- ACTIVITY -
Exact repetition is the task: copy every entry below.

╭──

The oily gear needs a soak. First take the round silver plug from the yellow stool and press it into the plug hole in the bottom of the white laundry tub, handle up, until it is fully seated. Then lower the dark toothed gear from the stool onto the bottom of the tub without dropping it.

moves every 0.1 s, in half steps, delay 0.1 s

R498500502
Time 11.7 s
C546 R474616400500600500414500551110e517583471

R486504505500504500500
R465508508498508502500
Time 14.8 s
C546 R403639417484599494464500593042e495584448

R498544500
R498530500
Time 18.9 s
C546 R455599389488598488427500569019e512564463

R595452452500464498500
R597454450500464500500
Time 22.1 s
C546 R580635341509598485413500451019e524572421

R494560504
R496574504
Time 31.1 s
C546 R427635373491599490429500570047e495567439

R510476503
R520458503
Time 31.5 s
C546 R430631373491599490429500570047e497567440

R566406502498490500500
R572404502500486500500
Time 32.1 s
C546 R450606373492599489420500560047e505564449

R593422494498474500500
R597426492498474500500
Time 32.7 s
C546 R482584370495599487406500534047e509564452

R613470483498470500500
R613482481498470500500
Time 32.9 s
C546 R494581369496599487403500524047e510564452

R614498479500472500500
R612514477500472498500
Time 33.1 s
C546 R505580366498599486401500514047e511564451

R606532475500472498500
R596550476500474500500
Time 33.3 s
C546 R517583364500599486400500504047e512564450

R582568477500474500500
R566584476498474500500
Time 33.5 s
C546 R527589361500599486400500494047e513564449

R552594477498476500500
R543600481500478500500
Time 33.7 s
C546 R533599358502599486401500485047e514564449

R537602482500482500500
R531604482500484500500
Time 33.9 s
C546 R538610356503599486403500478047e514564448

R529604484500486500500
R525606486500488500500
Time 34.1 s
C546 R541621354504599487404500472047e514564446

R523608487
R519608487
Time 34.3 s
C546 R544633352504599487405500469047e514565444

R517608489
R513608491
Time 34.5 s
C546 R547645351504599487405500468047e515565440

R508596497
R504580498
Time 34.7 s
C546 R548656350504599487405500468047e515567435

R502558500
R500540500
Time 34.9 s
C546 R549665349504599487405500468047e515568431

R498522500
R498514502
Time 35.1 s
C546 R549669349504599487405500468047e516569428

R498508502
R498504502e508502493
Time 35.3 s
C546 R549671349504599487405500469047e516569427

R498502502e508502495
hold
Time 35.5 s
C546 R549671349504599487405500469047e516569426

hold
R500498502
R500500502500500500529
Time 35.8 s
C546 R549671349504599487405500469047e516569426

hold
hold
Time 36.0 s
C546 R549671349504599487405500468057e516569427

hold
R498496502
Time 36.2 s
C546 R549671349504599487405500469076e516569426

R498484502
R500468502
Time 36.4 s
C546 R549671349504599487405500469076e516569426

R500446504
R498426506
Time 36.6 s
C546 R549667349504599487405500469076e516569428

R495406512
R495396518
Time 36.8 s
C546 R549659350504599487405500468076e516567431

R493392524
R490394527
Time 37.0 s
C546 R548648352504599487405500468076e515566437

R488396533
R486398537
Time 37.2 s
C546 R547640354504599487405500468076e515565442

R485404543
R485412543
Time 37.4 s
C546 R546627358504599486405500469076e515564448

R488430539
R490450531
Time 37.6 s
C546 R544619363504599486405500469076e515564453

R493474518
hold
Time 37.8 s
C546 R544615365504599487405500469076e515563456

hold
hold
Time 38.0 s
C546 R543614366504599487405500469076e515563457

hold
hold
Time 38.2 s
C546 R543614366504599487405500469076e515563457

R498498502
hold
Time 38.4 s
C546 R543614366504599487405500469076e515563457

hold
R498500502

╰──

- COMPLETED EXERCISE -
The oily gear needs a soak. First take the round silver plug from the yellow stool and press it into the plug hole in the bottom of the white laundry tub, handle up, until it is fully seated. Then lower the dark toothed gear from the stool onto the bottom of the tub without dropping it.

moves every 0.1 s, in half steps, delay 0.1 s

R498500502
Time 11.7 s
C546 R474616400500600500414500551110e517583471

R486504505500504500500
R465508508498508502500
Time 14.8 s
C546 R403639417484599494464500593042e495584448

R498544500
R498530500
Time 18.9 s
C546 R455599389488598488427500569019e512564463

R595452452500464498500
R597454450500464500500
Time 22.1 s
C546 R580635341509598485413500451019e524572421

R494560504
R496574504
Time 31.1 s
C546 R427635373491599490429500570047e495567439

R510476503
R520458503
Time 31.5 s
C546 R430631373491599490429500570047e497567440

R566406502498490500500
R572404502500486500500
Time 32.1 s
C546 R450606373492599489420500560047e505564449

R593422494498474500500
R597426492498474500500
Time 32.7 s
C546 R482584370495599487406500534047e509564452

R613470483498470500500
R613482481498470500500
Time 32.9 s
C546 R494581369496599487403500524047e510564452

R614498479500472500500
R612514477500472498500
Time 33.1 s
C546 R505580366498599486401500514047e511564451

R606532475500472498500
R596550476500474500500
Time 33.3 s
C546 R517583364500599486400500504047e512564450

R582568477500474500500
R566584476498474500500
Time 33.5 s
C546 R527589361500599486400500494047e513564449

R552594477498476500500
R543600481500478500500
Time 33.7 s
C546 R533599358502599486401500485047e514564449

R537602482500482500500
R531604482500484500500
Time 33.9 s
C546 R538610356503599486403500478047e514564448

R529604484500486500500
R525606486500488500500
Time 34.1 s
C546 R541621354504599487404500472047e514564446

R523608487
R519608487
Time 34.3 s
C546 R544633352504599487405500469047e514565444

R517608489
R513608491
Time 34.5 s
C546 R547645351504599487405500468047e515565440

R508596497
R504580498
Time 34.7 s
C546 R548656350504599487405500468047e515567435

R502558500
R500540500
Time 34.9 s
C546 R549665349504599487405500468047e515568431

R498522500
R498514502
Time 35.1 s
C546 R549669349504599487405500468047e516569428

R498508502
R498504502e508502493
Time 35.3 s
C546 R549671349504599487405500469047e516569427

R498502502e508502495
hold
Time 35.5 s
C546 R549671349504599487405500469047e516569426

hold
R500498502
R500500502500500500529
Time 35.8 s
C546 R549671349504599487405500469047e516569426

hold
hold
Time 36.0 s
C546 R549671349504599487405500468057e516569427

hold
R498496502
Time 36.2 s
C546 R549671349504599487405500469076e516569426

R498484502
R500468502
Time 36.4 s
C546 R549671349504599487405500469076e516569426

R500446504
R498426506
Time 36.6 s
C546 R549667349504599487405500469076e516569428

R495406512
R495396518
Time 36.8 s
C546 R549659350504599487405500468076e516567431

R493392524
R490394527
Time 37.0 s
C546 R548648352504599487405500468076e515566437

R488396533
R486398537
Time 37.2 s
C546 R547640354504599487405500468076e515565442

R485404543
R485412543
Time 37.4 s
C546 R546627358504599486405500469076e515564448

R488430539
R490450531
Time 37.6 s
C546 R544619363504599486405500469076e515564453

R493474518
hold
Time 37.8 s
C546 R544615365504599487405500469076e515563456

hold
hold
Time 38.0 s
C546 R543614366504599487405500469076e515563457

hold
hold
Time 38.2 s
C546 R543614366504599487405500469076e515563457

R498498502
hold
Time 38.4 s
C546 R543614366504599487405500469076e515563457

hold
R498500502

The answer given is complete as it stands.